ANGST-RIDDEN TEEN YEARS
As I got older and gaming became a more serious hobby for me, I started to develop the skills necessary to defeat my mother in video games – yes, even in the dreaded Mario Kart! As newer games came out, we didn’t really find all that many that drew the whole family in. I do remember us playing Wii Sports from time-to-time, and for a while we tried to use it as a legitimate form of exercise. My mother and I never got much out of it, though.
My own tastes in games were changing.

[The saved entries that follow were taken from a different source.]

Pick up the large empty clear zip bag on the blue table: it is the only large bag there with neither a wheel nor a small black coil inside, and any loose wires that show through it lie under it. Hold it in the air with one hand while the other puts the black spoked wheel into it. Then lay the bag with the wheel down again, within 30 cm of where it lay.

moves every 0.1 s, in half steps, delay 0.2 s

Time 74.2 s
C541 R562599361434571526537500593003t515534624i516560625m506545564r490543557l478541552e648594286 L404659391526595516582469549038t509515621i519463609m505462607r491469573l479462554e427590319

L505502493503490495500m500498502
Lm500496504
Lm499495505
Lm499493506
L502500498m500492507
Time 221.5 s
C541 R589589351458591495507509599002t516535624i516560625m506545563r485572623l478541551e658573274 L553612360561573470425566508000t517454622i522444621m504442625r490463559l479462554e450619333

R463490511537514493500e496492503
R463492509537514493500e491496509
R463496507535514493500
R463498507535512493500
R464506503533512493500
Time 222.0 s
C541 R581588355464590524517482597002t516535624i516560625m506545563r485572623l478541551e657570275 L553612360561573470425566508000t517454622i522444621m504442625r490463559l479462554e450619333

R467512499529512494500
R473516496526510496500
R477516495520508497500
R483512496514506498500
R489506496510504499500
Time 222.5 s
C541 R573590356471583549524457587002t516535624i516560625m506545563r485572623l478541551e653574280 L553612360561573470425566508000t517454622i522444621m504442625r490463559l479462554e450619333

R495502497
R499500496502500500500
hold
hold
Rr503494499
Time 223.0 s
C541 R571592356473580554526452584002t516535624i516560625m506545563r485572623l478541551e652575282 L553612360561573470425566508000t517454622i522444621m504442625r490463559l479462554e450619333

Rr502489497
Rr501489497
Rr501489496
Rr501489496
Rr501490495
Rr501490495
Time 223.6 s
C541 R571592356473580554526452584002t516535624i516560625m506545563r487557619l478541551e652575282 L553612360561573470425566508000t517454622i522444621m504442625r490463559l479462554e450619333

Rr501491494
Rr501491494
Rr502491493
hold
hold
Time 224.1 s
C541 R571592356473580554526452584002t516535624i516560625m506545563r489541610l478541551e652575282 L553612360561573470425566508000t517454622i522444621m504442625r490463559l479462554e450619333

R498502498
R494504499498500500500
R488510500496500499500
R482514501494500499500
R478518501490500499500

I preferred single player games and was getting into more strategic titles, RPGs like Final Fantasy and Fire Emblem. I also liked “edgier” games like Super Smash Bros when it came to multiplayer, and my mom has never been a fan of fighting games. In fact, when the original Smash Bros came out, I wasn’t allowed to play it despite it being rated E – I had to wait until I was ten, I think. My mom chose to take a strong stand against portrayals of violence, one that others in my family and even other kids I knew tended to poke fun at. But it was important to her, and I recognized that enough to avoid touching any rated M games until I was over 18.
Because fighting games weren’t an option for multiplayer, we stuck to the classics: new iterations of Mario Kart and Mario Party regularly defined our game nights. Particularly when I was an older teenager, we’d get together with my stepdad and younger brother and all play a four-player game together. At this point I pretty much had the trophy for being the “best” gamer in the house – my stepdad didn’t really have time to hone his skills and it’s not like Mario Party was his favorite game anyway. My brother was too young to compete with me. But everyone still enjoyed playing together, and I remember those nights with fondness. My mom never stopped playing games with me just because she wasn’t better anymore. The time we spent together that way was valuable enough.
Fast forward to the modern day. I’m still an avid gamer, and my mom not so much. We don’t see each other as often as we did when I lived in her house, for obvious reasons. She’s got two other kids to raise, and I have one of my own now. But although we don’t play games together like we used to, those memories still impact me. They’ve shaped the way I play – I will forever love local multiplayer over online because of the nights we played together as a family. And I now look forward to the days when my son is old enough to play, so I can help him through the levels that make him struggle and so that we can play together just as she and I once did.
I don’t think it would be an exaggeration to say that this blog wouldn’t be here if not for my mom. I wouldn’t be where I am in any aspect of my life without her. She has been a constant example of strength, and a constant source of support. From helping me to conquer Macbeth to watching me beat her in Mario Party for what probably seemed like the hundredth time, she has been there for me and encouraged me as a gamer from day one. When I started this blog, she took time out of her busy evenings to start reading it. Again, my mother is not a gamer. She knows nothing about 90% of what I talk about. But it’s my writing and my words, and she cares enough about that to care about Adventure Rules. She was one of my first readers and has continued to support me through the times where I did not write actively.
So if you’re an adventurer today and enjoyed reading this post, or any post here on the blog, this is a great time to say a big ole thank you to my mom. She is the mother of adventure here and I couldn’t have ever reached this point without her. If you have fond gaming memories with your own mother, I’d love for you to leave comments sharing your stories. And if you yourself are a mother, happy belated Mother’s Day to you! Thanks for reading!